Ask Lewis Bass: A Question About SEMI S8 EMO button height and location
From the Desk of Lewis Bass
Welcome back to “Ask Lewis Bass,” where we tackle real-world compliance questions from safety engineers, product designers, and equipment builders wrestling with tricky regulatory gaps.
This week’s submission comes from someone we’ll call Process Engineer Paul, who is deep in a SEMI S2 project and bumped into a snag with the SEMI S8 ergonomics section: specifically around the height and location of his machine’s emergency off control.
Question:
Hi Lewis Bass,
We’re finalizing the design on a new piece of semiconductor equipment and working through our internal SEMI S2 compliance checklist. When we got to the ergonomics section, otherwise known as the SEMI S8, we flagged a non-compliance issue for our emergency off button.
Our concern is this: we don’t want the SEMI S8 EMO button location or height requirement to force us into a design that interferes with how operators interact with the machine or how the tool integrates into the line.

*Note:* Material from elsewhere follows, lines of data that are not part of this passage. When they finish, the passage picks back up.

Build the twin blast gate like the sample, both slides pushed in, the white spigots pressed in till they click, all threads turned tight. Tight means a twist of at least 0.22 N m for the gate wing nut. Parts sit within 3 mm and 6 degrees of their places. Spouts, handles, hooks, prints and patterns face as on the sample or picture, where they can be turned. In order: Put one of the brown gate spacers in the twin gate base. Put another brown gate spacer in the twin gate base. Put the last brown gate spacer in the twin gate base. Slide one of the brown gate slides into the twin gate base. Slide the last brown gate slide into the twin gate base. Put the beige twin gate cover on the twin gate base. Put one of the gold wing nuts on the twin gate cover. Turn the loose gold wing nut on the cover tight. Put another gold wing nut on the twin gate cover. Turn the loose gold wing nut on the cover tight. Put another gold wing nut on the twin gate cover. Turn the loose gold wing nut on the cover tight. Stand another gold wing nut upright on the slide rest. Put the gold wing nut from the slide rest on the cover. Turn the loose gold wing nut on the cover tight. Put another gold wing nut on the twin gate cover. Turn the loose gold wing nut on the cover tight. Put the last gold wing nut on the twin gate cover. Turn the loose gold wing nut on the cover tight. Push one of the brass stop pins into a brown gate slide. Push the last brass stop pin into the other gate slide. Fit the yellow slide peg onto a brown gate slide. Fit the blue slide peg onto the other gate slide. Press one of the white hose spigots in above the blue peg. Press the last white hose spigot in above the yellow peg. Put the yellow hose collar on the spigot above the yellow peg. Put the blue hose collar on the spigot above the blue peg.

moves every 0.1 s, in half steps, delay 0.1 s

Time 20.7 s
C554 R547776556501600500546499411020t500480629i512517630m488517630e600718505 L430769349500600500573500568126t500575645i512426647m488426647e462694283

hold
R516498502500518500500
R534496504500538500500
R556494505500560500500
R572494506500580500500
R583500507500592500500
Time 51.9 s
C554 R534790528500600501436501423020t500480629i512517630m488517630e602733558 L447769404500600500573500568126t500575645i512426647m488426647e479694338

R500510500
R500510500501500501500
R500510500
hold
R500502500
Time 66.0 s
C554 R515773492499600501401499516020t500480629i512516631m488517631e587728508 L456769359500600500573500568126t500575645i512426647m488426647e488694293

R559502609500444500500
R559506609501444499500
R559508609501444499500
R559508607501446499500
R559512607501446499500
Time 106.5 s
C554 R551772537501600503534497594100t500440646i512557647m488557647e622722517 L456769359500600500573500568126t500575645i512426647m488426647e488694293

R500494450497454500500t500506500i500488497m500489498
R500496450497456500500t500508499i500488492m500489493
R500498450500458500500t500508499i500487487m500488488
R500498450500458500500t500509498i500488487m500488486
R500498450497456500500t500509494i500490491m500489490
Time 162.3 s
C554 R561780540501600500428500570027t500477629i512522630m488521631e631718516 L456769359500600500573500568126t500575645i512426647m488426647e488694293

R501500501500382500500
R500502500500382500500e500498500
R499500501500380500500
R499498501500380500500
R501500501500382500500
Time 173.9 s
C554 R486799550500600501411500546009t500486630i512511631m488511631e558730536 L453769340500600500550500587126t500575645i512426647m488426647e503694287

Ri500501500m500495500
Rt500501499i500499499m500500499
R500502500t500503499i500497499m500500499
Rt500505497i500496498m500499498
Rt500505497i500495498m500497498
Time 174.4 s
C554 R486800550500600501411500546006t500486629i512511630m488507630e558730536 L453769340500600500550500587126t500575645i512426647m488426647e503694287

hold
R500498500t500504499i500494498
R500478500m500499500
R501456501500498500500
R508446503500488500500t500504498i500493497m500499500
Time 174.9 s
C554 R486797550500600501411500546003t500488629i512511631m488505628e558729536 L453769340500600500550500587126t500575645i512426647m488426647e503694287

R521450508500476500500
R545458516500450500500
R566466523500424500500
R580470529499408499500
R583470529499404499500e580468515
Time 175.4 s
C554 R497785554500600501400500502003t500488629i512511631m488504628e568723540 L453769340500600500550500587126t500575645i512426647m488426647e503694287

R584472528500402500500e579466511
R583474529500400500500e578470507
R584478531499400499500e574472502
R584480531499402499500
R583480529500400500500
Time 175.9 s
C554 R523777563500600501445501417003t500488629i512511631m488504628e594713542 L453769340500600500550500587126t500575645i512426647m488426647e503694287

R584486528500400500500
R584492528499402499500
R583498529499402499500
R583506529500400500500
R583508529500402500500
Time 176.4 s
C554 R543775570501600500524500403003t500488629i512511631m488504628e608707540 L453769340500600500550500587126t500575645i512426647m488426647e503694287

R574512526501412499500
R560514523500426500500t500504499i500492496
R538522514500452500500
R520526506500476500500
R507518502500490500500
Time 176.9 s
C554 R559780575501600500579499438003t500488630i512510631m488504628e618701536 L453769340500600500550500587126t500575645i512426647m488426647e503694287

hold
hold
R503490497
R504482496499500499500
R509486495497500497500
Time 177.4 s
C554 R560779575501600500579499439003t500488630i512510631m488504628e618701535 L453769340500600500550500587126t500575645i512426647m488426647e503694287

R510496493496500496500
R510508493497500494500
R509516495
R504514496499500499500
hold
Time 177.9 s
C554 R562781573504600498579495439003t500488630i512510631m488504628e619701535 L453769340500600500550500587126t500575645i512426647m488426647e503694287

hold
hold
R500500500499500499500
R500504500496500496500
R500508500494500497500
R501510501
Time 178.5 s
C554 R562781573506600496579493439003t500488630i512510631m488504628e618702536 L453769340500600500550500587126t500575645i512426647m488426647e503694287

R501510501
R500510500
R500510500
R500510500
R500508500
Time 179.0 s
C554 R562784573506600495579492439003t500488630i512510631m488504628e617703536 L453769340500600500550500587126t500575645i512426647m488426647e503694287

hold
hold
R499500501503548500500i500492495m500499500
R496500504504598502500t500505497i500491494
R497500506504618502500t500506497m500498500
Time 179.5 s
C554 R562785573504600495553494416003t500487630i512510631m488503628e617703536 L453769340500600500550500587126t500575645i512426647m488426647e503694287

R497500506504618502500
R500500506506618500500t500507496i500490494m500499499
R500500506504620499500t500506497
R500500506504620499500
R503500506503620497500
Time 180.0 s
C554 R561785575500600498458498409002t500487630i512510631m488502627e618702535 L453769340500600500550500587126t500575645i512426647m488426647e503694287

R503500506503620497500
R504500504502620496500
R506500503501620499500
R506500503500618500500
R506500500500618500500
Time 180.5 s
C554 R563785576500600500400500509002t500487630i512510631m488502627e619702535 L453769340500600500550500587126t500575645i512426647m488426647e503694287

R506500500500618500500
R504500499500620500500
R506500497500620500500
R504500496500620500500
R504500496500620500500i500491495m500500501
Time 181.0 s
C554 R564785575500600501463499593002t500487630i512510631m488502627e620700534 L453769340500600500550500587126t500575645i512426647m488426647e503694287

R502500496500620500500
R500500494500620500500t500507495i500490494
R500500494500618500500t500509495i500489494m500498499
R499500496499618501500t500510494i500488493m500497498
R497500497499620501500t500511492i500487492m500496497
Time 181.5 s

Are there any acceptable alternatives we can pursue if our design cannot accommodate this positioning as required in SEMI S8 to be compliant to this standard?
– Process Engineer Paul
Lewis Bass:
Hi Paul,
SEMI standards, including the ergonomics guidance in SEMI S8 treat critical controls like the emergency off (EMO) button as safety-critical ergonomic elements. The idea isn’t arbitrary: if someone needs to shut the machine down because of an impending hazard, that control should be:
Visible and unmistakable (typically a red, mushroom-head button on yellow background), and
Accessible without awkward reach or excessive movement.
Now, regarding your question about acceptable alternatives for achieving SEMI S8 compliance outside of strictly following the guidelines (and the exact measurements): this is where engineering judgment and creative compliance strategy come in.
There are legitimate reasons a machine’s layout might not comfortably allow a control positioned exactly per the “textbook” height/axis. For example, tools integrated into tight process lines and operator stations offset due to line footprints, can sometimes make adhering to SEMI S8 EMO button placement very difficult if not impossible. In those situations, engineers performing this evaluation sometimes justify this inability to conform by:
a. Re-framing the Control as “Operator Reach-Critical”
If the design intent is that personnel are never positioned where they need to reach the EMO, you can pair the button with alternative accessible locations e.g., near the operator interface panel and at maintenance access points and argue that both satisfy the intent of the SEMI ergonomics rule.b. Make a Risk-Based Justification
Rather than saying “we can’t meet the height,” the design team should demonstrate why the button location minimizes ergonomic and safety risk while maintaining rapid accessibility. That often means documenting:
Workstation layouts
Human reach envelopes
Measurement data showing that the chosen location is within comfortable reach for 95%+ of operators
This encourages approval from you client’s EH&S department instead of a hard rejection.
Paul, I hope this gives you a path forward that satisfies both your design intent and the safety expectations behind SEMI’s ergonomics guidance, including that often-debated SEMI S8 EMO button placement. Get ahead of this while your CAD files are still editable; it’s easier than arguing with an inspector after the first prototype ships!